CHICAGO -- Cleveland Indians starting pitcher Josh Tomlin has seen just about every kind of atmosphere in Major League Baseball, but Wrigley Field in the postseason is one of those environments he has yet to experience.

That is until now.

Tomlin will take the ball for the Indians in Game 3 of the World Series against the Chicago Cubs, and will do so in front of more than 41,000 red-white-and-blue clad Chicagoans hungry to cheer on a team that has not played this far into the postseason since 1945.

“I want them to leave unhappy, but it's going to be a crazy atmosphere,” Tomlin said. “You know, they have a great fan base, and we know that. So do we, so it's loud when we play. It's going to be loud. It's just another game with a certain type of atmosphere that you don't get in the regular season, so it will be a lot of fun.”
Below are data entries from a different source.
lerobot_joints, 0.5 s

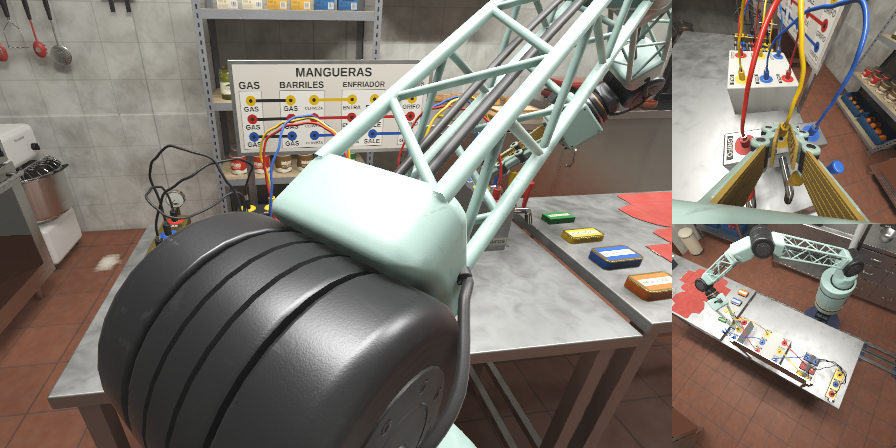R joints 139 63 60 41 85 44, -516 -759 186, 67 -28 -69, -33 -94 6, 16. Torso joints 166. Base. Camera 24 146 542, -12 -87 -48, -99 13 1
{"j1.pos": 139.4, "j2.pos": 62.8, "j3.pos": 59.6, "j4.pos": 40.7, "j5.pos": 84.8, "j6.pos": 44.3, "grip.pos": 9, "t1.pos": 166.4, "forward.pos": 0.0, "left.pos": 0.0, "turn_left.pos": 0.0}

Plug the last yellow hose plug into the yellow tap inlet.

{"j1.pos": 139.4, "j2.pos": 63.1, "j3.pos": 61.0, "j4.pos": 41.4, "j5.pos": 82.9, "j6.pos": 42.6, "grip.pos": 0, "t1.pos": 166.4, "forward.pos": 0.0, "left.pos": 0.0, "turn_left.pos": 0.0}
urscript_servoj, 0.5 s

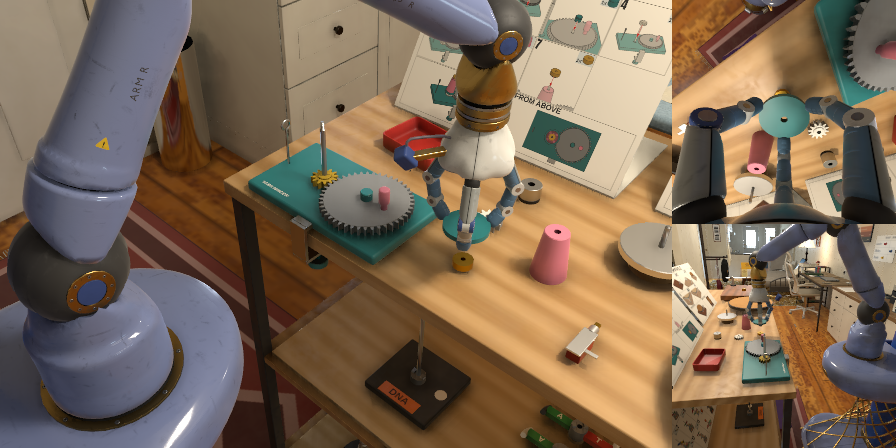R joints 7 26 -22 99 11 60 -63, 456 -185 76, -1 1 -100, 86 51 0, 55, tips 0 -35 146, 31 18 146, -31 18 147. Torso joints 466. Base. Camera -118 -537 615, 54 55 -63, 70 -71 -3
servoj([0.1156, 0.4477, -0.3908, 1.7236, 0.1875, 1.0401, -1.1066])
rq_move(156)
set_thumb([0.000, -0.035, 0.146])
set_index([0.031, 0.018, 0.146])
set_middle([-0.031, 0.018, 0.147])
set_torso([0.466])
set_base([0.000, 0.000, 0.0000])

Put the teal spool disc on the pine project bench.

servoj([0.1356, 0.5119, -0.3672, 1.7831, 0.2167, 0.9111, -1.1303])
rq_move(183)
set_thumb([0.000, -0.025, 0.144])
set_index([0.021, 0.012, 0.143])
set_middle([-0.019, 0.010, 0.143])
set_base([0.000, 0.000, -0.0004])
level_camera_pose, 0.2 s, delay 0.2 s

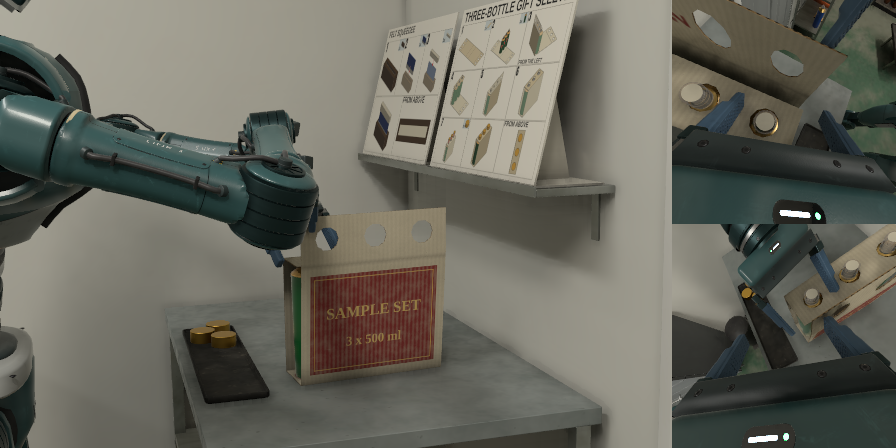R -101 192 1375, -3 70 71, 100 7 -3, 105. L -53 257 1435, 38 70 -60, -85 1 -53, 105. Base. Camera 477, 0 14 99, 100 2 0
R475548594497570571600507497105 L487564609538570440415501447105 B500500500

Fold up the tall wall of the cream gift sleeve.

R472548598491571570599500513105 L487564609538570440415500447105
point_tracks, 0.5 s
In Tomlin’s only other road start this postseason, he allowed just four hits, two runs and one walk over five innings of work in a close-out win over the Boston Red Sox at Fenway Park in the American League Division Series.

Known for allowing home runs during the regular season, Tomlin has allowed just three earned runs and no round-trippers in 10.2 innings of work in the postseason.

“The stuff you can't control is stuff I'm not going to concern myself with at the moment,” Tomlin said. “My job is to keep the ball down in the zone and try to induce groundballs and quick outs and try to keep them off the barrel.

“Whether the wind's blowing out, in, sideways, up, I don't know. I really don't care. My job is to go out there, pound the strike zone, get outs as quick as I can, and that's it.”

Although Tomlin is focused on the task of winning and helping the Indians retake a lead in the 2016 Fall Classic, he did acknowledge that tonight’s start will be a special one for his family.

Tomlin’s father suffered a debilitating health crisis in August, and the result of tangled blood vessels on his spinal cord was paralysis from the chest down. While Tomlin’s father has yet to regain the ability to walk, he will be in attendance to watch his son make the Game 3 start.

“It means a lot,” Tomlin said. “He hasn't been to a game in quite a while, and it wasn't looking like he was going to get to come to a game at all. So to have him here and just to be able to see him is the thing I'm most looking forward to, but the fact that we get to experience the World Series together is pretty neat.”